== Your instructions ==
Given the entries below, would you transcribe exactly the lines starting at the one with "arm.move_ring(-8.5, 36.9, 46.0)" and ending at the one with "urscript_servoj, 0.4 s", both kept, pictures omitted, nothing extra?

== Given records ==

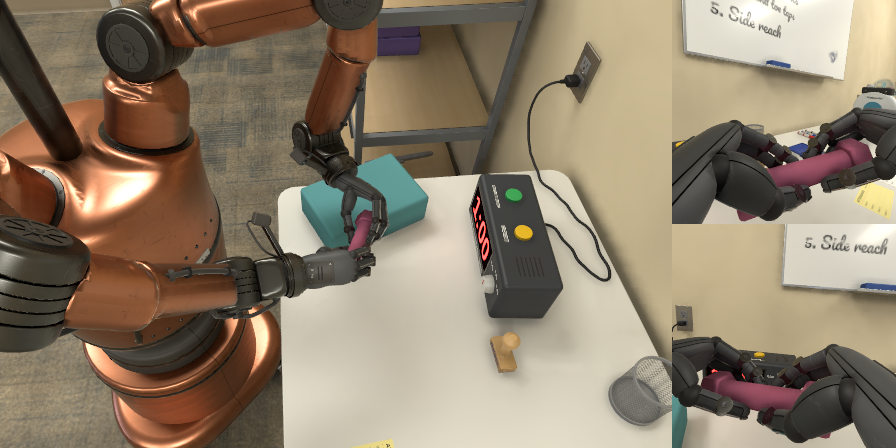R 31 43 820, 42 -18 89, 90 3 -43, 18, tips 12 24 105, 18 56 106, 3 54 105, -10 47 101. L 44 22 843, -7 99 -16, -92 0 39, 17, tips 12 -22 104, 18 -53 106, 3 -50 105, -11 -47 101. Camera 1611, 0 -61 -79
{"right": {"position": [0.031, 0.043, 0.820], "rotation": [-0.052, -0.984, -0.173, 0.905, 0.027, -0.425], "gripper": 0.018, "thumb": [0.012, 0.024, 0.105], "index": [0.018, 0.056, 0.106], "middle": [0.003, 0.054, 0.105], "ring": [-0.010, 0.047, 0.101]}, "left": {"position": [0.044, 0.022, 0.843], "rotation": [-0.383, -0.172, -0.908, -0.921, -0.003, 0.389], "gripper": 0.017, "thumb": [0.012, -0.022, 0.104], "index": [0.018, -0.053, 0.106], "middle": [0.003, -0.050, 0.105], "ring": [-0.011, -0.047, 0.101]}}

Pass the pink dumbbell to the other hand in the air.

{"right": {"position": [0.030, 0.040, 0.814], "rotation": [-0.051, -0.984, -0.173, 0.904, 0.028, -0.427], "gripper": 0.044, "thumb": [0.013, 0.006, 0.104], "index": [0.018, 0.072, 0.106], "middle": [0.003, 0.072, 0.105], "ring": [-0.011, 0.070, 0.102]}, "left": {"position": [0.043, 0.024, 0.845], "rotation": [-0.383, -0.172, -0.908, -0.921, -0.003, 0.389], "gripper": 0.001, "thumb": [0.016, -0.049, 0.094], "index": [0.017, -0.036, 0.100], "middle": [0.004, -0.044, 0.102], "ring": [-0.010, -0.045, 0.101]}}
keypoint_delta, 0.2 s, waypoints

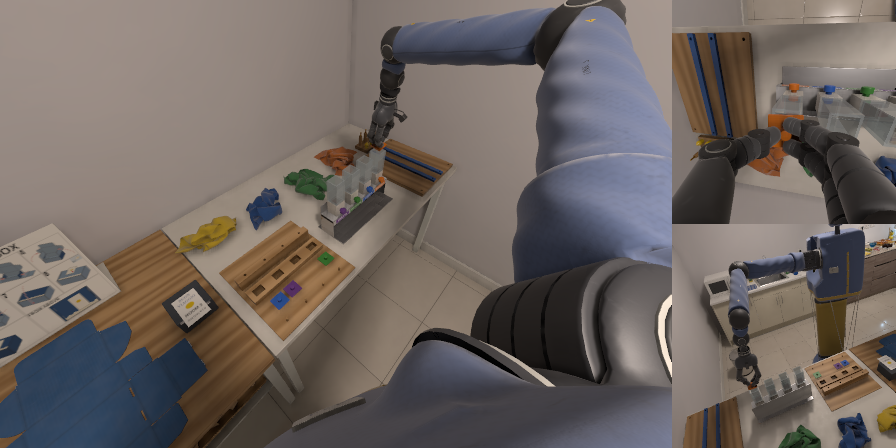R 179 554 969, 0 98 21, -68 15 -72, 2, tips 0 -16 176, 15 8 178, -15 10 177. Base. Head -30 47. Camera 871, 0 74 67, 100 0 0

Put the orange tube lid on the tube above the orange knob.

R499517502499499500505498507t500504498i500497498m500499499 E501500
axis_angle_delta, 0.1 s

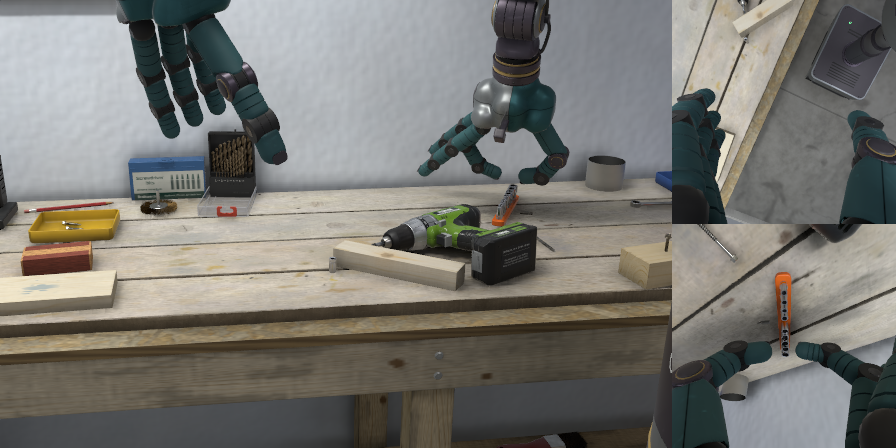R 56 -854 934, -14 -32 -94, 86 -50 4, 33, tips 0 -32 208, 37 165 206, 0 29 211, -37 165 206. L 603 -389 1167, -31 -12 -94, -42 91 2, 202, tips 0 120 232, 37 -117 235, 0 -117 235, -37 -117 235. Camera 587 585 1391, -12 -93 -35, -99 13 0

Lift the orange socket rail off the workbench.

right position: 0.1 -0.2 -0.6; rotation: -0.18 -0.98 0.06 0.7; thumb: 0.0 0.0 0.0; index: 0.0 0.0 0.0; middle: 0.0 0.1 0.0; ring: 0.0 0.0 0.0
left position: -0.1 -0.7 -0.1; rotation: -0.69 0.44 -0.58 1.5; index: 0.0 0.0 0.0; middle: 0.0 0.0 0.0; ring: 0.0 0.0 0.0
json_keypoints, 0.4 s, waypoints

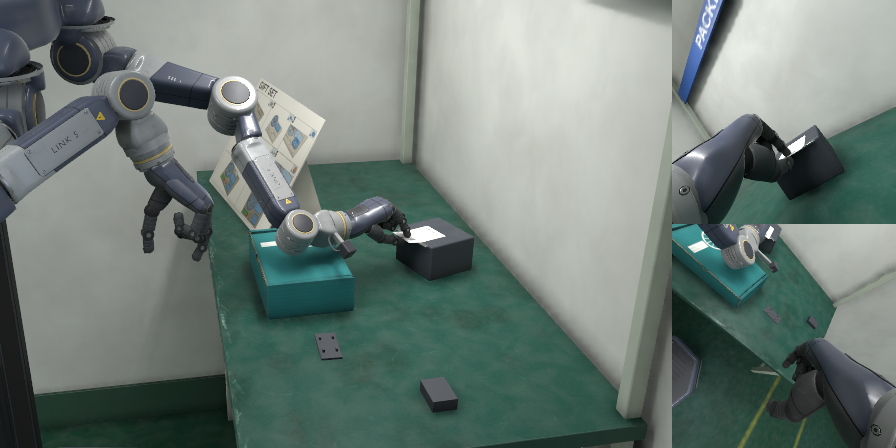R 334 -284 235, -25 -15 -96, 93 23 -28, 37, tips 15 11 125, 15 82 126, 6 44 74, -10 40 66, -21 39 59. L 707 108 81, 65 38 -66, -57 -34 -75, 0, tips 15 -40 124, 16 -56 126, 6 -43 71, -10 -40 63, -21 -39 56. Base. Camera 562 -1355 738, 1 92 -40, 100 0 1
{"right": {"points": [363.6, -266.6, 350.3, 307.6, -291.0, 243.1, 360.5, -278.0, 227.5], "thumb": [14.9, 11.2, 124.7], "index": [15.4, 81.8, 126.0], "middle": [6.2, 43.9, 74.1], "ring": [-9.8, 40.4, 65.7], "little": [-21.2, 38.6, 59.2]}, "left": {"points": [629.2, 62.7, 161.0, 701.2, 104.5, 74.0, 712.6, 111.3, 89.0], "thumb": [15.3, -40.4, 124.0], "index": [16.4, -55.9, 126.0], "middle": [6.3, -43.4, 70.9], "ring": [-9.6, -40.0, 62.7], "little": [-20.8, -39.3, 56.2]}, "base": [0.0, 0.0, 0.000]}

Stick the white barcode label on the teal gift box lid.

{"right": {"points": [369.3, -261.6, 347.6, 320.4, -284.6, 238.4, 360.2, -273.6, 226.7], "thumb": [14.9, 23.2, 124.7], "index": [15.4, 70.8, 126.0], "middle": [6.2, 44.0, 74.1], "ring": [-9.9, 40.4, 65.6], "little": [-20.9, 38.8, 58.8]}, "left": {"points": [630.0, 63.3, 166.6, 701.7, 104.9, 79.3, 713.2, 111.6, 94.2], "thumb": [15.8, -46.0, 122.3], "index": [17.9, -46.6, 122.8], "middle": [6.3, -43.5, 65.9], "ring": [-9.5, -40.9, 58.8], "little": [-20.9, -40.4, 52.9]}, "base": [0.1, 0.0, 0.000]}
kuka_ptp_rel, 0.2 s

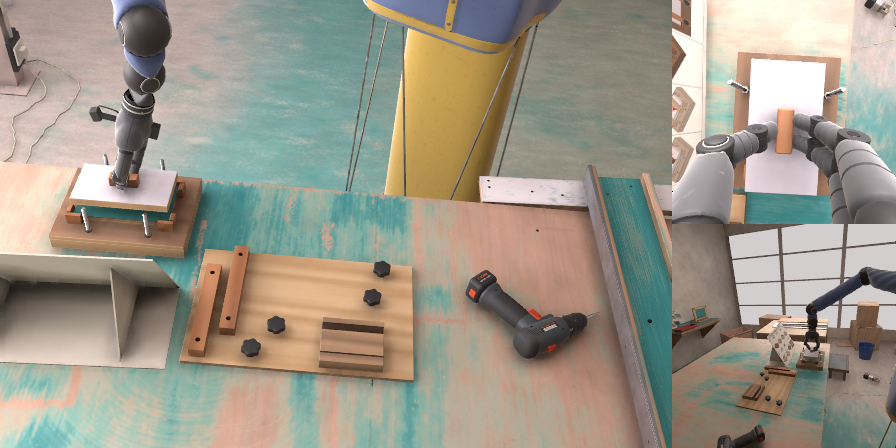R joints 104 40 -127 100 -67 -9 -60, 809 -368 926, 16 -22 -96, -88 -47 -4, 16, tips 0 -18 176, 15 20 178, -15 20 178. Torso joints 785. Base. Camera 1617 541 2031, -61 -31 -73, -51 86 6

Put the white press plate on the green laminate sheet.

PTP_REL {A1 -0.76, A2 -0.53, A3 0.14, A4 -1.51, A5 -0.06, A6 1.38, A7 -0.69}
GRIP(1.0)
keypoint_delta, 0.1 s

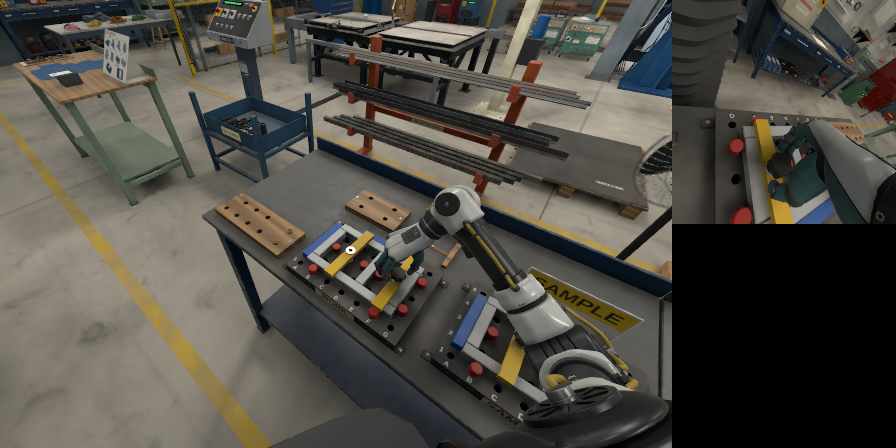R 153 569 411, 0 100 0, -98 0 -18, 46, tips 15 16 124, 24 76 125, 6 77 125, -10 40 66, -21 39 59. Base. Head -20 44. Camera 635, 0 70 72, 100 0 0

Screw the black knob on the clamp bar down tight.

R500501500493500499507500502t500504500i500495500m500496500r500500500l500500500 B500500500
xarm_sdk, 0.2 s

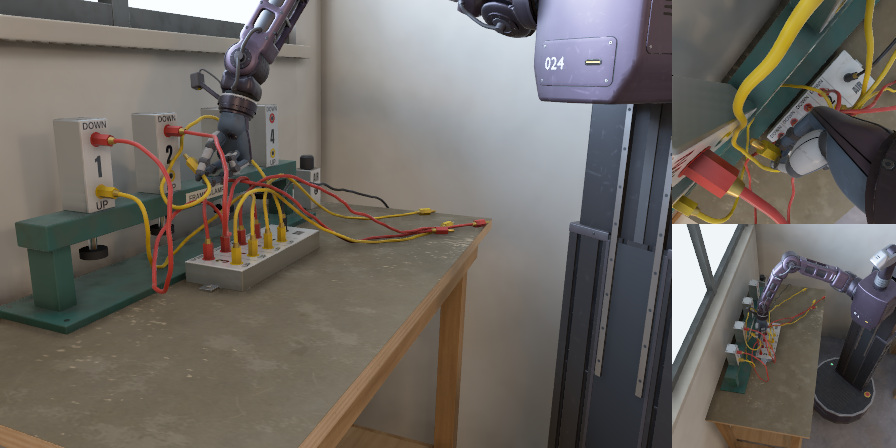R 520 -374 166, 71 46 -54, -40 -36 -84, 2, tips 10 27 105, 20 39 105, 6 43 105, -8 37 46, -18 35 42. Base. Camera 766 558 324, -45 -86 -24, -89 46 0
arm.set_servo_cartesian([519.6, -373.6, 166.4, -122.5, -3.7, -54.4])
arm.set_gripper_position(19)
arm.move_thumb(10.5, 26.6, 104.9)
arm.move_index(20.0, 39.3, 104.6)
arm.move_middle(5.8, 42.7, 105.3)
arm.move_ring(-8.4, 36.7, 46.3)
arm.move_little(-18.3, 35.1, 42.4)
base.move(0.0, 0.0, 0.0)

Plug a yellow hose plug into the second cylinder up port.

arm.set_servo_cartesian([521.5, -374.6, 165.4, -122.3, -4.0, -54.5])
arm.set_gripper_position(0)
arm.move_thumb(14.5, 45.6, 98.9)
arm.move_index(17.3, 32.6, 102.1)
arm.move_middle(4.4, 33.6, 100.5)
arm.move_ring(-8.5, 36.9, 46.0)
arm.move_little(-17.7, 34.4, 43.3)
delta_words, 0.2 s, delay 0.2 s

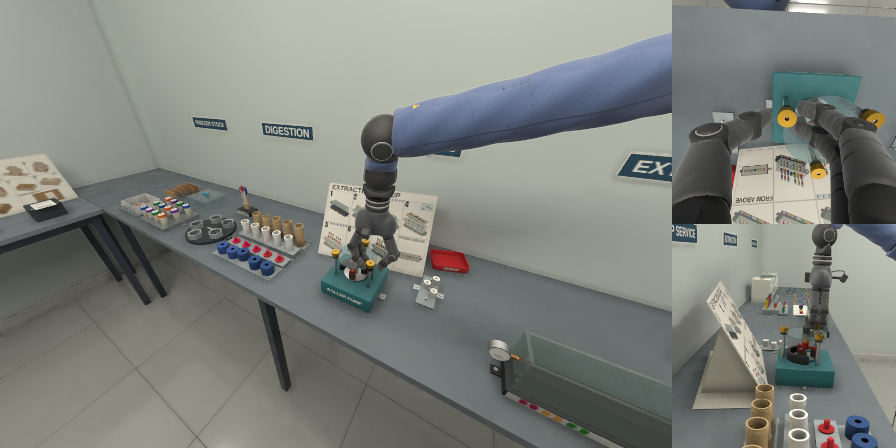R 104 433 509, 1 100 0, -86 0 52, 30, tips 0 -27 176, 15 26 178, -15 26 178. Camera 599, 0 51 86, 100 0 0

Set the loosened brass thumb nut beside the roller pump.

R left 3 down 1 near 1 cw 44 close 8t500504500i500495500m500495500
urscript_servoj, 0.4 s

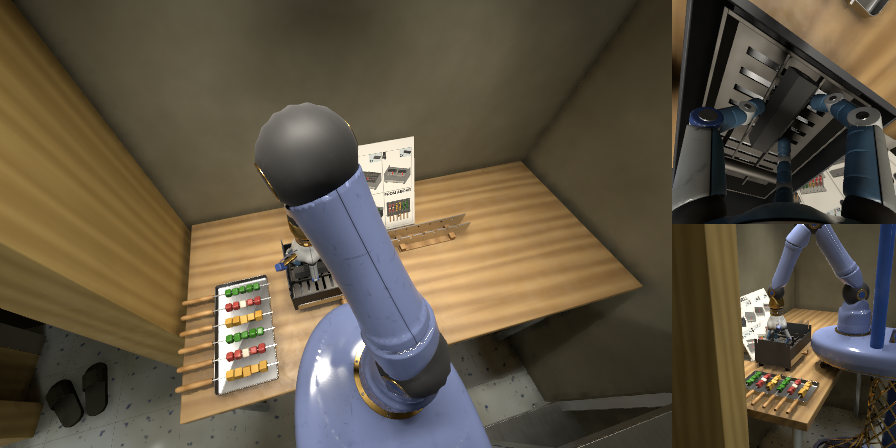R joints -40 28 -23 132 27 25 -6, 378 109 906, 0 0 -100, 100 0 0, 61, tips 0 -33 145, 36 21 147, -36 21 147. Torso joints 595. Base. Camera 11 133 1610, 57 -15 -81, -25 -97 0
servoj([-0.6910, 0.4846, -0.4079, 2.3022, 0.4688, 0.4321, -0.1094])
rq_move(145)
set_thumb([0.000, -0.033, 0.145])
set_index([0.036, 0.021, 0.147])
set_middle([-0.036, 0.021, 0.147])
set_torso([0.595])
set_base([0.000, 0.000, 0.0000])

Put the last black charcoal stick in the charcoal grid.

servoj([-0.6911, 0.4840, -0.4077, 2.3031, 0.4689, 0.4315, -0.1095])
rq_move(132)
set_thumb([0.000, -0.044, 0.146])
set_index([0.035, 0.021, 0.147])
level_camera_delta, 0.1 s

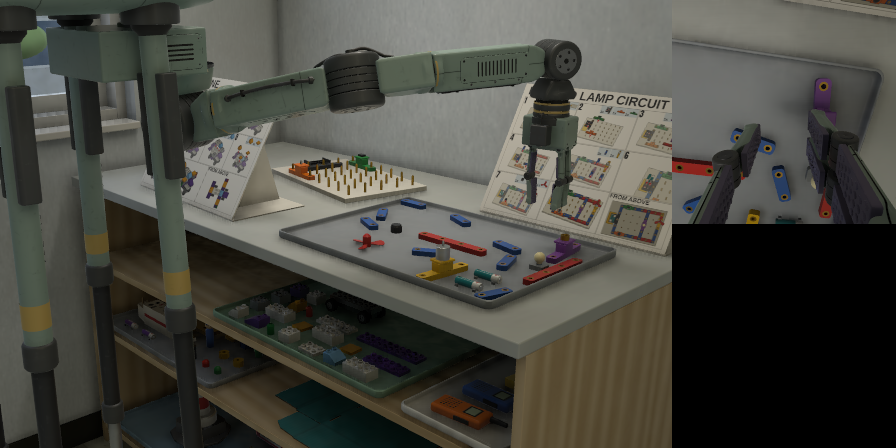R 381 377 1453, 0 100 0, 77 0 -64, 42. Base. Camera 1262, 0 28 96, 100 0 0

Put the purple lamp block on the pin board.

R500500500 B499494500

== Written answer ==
arm.move_ring(-8.5, 36.9, 46.0)
arm.move_little(-17.7, 34.4, 43.3)
delta_words, 0.2 s, delay 0.2 s

R 104 433 509, 1 100 0, -86 0 52, 30, tips 0 -27 176, 15 26 178, -15 26 178. Camera 599, 0 51 86, 100 0 0

Set the loosened brass thumb nut beside the roller pump.

R left 3 down 1 near 1 cw 44 close 8t500504500i500495500m500495500
urscript_servoj, 0.4 s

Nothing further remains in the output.